Image: The new streamlined approach discovered for diagnosing and treating bowel cancer (Photo courtesy of University of Adelaide).
More than 4,000 Australians die from bowel cancer each year, and more than 17,000 new cases of this cancer will be diagnosed in 2018. Scientists are working to understand the genetic drivers of bowel cancer, with a special interest in those cancers which are the hardest to treat, and which have the poorest prognosis.

A new method helps determine which DNA changes are important to the cancer, in a fraction of the time, at less expense and using fewer animals than traditional genetically-engineered models that are used in cancer research. Analysis of the models, combined with patient data, has suggested potential drug vulnerabilities that are being tested.

An international team of scientists led by those at the University of Adelaide (Adelaide, Australia) have discovered a faster, more cost-effective way to determine which DNA mutations cause human bowel cancer. Serrated colorectal cancer (CRC) accounts for approximately 25% of cases and includes tumors that are among the most treatment resistant and with worst outcomes. This CRC subtype is associated with activating mutations in the mitogen-activated kinase pathway gene, BRAF, and epigenetic modifications termed the CpG Island Methylator Phenotype, leading to epigenetic silencing of key tumor suppressor genes. The team used organoid culture combined with CRISPR/Cas9 genome engineering to sequentially introduce genetic alterations associated with serrated CRC and which regulate the stem cell niche, senescence and DNA mismatch repair.

The scientists reported that targeted biallelic gene alterations were verified by DNA sequencing. Organoid growth in the absence of niche factors was assessed, as well as analysis of downstream molecular pathway activity.
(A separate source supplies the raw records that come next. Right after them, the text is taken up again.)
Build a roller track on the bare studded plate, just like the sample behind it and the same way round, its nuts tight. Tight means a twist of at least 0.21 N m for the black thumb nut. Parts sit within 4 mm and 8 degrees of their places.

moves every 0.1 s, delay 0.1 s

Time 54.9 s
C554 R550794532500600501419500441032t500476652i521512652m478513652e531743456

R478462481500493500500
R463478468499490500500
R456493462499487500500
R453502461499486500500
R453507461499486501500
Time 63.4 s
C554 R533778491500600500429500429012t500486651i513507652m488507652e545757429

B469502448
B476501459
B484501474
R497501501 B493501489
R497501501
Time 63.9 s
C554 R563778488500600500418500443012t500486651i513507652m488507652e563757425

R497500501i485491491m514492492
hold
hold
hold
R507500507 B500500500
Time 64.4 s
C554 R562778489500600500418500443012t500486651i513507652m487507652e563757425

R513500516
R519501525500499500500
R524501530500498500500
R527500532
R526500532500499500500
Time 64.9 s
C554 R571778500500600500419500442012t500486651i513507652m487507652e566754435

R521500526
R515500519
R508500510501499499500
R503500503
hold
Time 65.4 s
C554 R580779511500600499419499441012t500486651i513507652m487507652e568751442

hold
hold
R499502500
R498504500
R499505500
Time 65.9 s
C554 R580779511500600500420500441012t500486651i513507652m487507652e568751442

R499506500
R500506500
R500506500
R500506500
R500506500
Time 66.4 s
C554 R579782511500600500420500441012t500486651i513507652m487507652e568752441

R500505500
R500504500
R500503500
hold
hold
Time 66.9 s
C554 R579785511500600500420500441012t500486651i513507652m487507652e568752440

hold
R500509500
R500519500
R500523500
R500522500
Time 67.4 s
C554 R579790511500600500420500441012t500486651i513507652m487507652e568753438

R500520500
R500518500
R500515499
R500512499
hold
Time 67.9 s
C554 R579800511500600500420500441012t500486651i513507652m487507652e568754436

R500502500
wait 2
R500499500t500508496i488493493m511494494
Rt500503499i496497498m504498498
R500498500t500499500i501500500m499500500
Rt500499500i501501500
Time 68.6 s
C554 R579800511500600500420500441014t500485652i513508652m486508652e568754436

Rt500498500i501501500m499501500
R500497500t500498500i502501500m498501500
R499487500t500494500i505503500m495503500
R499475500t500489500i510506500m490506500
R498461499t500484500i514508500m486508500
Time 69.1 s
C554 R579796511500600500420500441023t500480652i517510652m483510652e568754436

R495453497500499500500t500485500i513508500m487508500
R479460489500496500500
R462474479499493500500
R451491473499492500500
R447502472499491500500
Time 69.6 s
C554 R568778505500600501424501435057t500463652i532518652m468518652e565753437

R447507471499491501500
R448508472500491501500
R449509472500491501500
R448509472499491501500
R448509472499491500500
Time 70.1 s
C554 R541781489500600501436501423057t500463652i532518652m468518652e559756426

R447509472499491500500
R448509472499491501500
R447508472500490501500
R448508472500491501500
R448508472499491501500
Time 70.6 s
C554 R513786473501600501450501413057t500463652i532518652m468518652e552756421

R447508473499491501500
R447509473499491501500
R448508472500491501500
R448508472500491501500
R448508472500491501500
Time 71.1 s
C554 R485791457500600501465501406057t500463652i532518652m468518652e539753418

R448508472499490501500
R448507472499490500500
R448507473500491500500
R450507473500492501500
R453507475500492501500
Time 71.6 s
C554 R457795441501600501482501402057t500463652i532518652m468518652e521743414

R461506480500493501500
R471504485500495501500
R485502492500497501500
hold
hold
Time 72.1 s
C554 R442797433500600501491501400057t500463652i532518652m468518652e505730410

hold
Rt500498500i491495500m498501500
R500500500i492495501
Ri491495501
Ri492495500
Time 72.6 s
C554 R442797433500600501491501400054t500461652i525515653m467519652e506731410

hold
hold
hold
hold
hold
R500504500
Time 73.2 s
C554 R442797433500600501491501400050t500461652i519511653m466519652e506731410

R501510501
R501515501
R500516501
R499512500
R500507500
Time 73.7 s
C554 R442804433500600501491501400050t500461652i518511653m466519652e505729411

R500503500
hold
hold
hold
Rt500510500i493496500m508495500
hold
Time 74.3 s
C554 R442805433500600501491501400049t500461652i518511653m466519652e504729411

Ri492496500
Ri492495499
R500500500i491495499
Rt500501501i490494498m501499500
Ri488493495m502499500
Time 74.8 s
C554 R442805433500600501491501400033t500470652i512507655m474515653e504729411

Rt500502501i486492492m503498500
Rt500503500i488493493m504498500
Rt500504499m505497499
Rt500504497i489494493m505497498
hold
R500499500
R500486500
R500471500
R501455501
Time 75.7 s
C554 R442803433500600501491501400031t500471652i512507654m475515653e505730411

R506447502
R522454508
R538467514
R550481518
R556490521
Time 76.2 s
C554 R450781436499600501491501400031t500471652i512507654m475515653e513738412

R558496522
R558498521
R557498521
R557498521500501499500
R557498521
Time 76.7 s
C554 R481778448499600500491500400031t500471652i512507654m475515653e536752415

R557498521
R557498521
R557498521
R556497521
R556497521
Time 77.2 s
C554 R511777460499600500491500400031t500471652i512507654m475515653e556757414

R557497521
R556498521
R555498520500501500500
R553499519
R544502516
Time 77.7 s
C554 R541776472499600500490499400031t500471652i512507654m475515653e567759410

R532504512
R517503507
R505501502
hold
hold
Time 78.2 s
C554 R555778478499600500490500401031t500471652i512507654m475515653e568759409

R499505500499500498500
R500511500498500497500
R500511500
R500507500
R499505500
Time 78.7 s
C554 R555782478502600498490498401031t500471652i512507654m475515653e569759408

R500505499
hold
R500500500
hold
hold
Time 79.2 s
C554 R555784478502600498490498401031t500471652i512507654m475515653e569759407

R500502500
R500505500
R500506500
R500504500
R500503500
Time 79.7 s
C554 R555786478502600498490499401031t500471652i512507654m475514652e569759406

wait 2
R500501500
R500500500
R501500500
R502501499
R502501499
Orthotopic engraftment of complex organoid lines, but not BrafV600E alone, quickly generated adenocarcinoma in vivo with serrated features consistent with human disease. Loss of the essential DNA mismatch repair enzyme, MutL Homolog 1(Mlh1), led to microsatellite instability. Sphingolipid metabolism genes are differentially regulated in both our mouse models of serrated CRC and human CRC, with key members of this pathway having prognostic significance in the human setting.

The authors concluded that they had generated rapid, complex models of serrated CRC to determine the contribution of specific genetic alterations to carcinogenesis. Analysis of the models alongside patient data has led to the identification of a potential susceptibility for this tumor type. Susan L. Woods, PhD, a Senior Research Fellow and a study co-leader, said, “Now, we have rapidly made new models of bowel cancer that mimic the complex genetic (DNA) changes that we see in human tumors and recapitulate features of the human disease.” The study was published on April 17, 2018, in the journal GUT.